How many transitions do you see?
We see seven transitions following the tome axis from the starting structure onward; from blue (very small) to green, then to yellow, on to orange, back to yellow, back to green, and finally yellow and orange again.
What can you conclude from this analysis? Could you expect such a result, justify?
From the starting structure on, the rmsd between this and the current structure stays small for a short time, then climbs up to a peak of around 1 nm, then decreases and climbs back up; this is consistent with a sort-of oscillating motion of large parts of the protein. This appears to be the case indeed.
The large separation of the two domains should play a role here, too, increasing the RMSD values rather pointedly.
How many clusters were found and what were the sizes of the largest two? ( T )
- Reference: 74 clusters, largest two contain 27 resp. 20 structures.
- CM994594: 169 clusters, largest two contain 34 resp. 22 structures.
Are there notable differences between the two structures?
- Reference: A slight dislocation of the important helices is visible between the two structures, but it appears to be fairly uniform in terms of distance and type of dislocation.
- CM994594: Most of the major helices are extremely dislocated, in some cases even rotated.

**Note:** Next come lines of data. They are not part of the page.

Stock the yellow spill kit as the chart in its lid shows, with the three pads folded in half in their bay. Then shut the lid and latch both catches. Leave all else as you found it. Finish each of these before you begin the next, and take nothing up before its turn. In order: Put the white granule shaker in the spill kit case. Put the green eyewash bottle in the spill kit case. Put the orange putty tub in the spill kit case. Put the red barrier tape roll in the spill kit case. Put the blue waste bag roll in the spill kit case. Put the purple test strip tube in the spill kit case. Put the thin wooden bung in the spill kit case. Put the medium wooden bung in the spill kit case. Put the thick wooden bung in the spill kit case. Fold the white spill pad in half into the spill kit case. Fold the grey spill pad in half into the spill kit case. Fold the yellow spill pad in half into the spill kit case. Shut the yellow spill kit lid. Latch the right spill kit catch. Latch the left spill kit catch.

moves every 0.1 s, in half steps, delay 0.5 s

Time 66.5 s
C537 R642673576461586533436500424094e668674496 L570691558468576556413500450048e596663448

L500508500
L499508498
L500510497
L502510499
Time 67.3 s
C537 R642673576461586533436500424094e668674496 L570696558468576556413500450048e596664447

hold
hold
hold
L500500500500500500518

The same is true for the important beta sheets.
At what time and value does the dRMSD converge and how does this graph compare to the standard RMSD?
For the reference structure, convergence is around 1500ps and 1.7; for CM, the corresponding figures are 4000ps and 1.8.
The standard RMSD graphs oscillate far stronger; they also tend to converge at a local minimum (global in some cases), whereas dRMSD converges around a local maximum.